Du partage du lait

Ces dernières semaines, on a pu lire sur des initiatives citoyennes de partage de lait maternel. D’après nos informations, il existe au moins une initiative organisée à Montréal, mais des groupes seraient également présents du Facebook.

Les nourrices

Depuis fort longtemps, les bébés humains boivent le lait d’une femme autre que leur mère. À certains moments de l’histoire de l’Occident, le fait de confier son bébé à une nourrice était tout à fait acceptable. Bien que cette pratique ait connu des hauts et des bas (par exemple au 18e siècle, en France, sous l’influence de Rousseau, il était plutôt mal vu pour une femme éduquée de confier son bébé à une nourrice), elle s’est maintenue jusqu’au 20e siècle. C’est principalement l’invention des préparations pour nourrissons, ainsi que les craintes face à la transmission de maladies, qui en a causé l’arrêt.

Les banques de lait

Malgré que la mise en nourrice soit passée de mode, le partage du lait n’est pas complètement disparu, mais il s’est organisé autrement. En effet, dès le début du 20e siècle, les banques de lait ont commencé à apparaître. La première a ouvert ses portes à Vienne en Autriche. En 1919, deux autres s’étaient établies, l’une à Boston et l’autre en Allemagne. Au Québec, une seule banque de lait a vu le jour à l’Hôpital Royal-Victoria, à Montréal. Elle a été en fonction pendant les années 1950 et 1960.

Bien que les banques de lait avaient mis en place des mesures d’hygiène dès le début, la plupart d’entre elles ont fermé leurs portes après l’avènement du sida, certaines du jour au lendemain.

Depuis les années 1990, les banques de lait connaissent un nouvel essor. On comprend mieux le formidable potentiel du lait humain pour les bébés plus fragiles et on en sait plus sur la transmission des pathogènes via le lait maternel. Ces banques sont publiques et structurées: le lait est pasteurisé et les femmes qui font des dons, soumises à des tests de dépistage poussés. Bien qu’on en dénombre plus de 150 partout dans le monde, à l’heure actuelle, il n’existe qu’une seule banque de lait au Canada, à Vancouver.

Initiatives citoyennes de partage de lait: une fausse bonne idée?

C’est dans l’esprit de valoriser le lait maternel et pour rapprocher les familles désirant recevoir ou donner du lait que des initiatives citoyennes ont vu le jour sur Internet. Ces dernières ne doivent pas être confondues avec une banque de lait puisque les femmes qui en sont à l’origine ne manipulent pas le lait, elles ne font que mettre des gens en contact. Leur apparition souligne quand même le manque d’options pour les mères ne pouvant pas allaiter.

Malgré la bonne foi des femmes à l’origine de ces initiatives, le partage de lait non réglementé comporte certains écueils. D’abord, des risques sanitaires sont présents puisque le lait maternel reste un vecteur potentiel de maladies. En ce sens, il se compare un peu au don de sang. Que penserions-nous d’une initiative citoyenne de partage de sang?
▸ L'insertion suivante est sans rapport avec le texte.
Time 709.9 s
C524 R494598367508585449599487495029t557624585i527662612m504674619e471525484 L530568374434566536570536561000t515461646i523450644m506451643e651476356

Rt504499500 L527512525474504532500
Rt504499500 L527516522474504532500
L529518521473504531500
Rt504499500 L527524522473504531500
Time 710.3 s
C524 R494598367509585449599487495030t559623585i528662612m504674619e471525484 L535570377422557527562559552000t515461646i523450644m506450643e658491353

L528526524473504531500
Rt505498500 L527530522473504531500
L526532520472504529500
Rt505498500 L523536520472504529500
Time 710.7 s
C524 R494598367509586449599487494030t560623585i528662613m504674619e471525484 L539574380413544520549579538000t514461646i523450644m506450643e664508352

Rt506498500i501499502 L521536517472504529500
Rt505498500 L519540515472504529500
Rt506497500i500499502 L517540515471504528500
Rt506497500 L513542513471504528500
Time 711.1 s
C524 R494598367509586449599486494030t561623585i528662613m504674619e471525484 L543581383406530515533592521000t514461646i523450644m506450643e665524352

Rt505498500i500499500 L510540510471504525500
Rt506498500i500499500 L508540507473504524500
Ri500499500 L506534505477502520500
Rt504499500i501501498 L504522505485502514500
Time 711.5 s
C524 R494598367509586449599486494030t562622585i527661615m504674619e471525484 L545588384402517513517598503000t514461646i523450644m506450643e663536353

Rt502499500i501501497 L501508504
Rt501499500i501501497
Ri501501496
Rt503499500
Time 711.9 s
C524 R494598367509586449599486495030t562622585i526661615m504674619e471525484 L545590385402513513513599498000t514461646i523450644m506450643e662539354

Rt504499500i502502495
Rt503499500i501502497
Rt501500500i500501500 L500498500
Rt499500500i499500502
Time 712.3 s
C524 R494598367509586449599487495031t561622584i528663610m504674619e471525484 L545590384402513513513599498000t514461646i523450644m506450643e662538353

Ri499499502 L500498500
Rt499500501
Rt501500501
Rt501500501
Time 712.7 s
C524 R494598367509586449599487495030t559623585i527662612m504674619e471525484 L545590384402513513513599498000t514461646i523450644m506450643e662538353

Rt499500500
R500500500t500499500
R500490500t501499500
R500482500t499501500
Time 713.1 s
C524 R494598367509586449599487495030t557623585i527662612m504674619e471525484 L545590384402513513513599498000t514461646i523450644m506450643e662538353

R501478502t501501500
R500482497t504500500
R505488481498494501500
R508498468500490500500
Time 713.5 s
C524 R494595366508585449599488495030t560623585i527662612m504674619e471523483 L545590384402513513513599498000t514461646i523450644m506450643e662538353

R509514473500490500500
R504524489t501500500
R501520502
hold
Bien sûr, dans le cas du partage du lait, il est possible d’adopter des mesures de prudence, mesures que proposent d’ailleurs les groupes en questions, soient des tests de dépistage ou la stérilisation du lait. Néanmoins, la sécurité est fondée sur la bonne foi des parties impliquées. C’est pour cette raison que Santé Canada et La Ligue La Leche ne cautionnent pas les initiatives citoyennes de partage de lait.

Ensuite, le fait que l’échange de lait soit non réglementé ouvre la porte au commerce du lait humain. Que penser de la vente de lait maternel sur internet? Combien devrait-il se vendre? Pire encore, puisque l’État refuse de mettre sur pied un réseau public de banques de lait, pourrions-nous voir apparaître des banques de lait privées? Science fiction? Il existe pourtant déjà au moins une compagnie qui commercialise le lait humain.

Le moins que l’on puisse dire, c’est que le questionnement éthique soulevé par de telles perspectives est important.

À quand une banque au Québec?

Le fait que le partage du lait ait fait les manchettes aura eu l’avantage de révéler qu’il existe un besoin urgent pour des banques de lait chez nous. Un projet est d’ailleurs à l’étude depuis plusieurs années pour en implanter une à Montréal.

En attendant, malheureusement, il ne reste pas véritablement d’options pour les familles québécoises qui voudraient du lait maternel mais qui ne peuvent en offrir à leur bébé.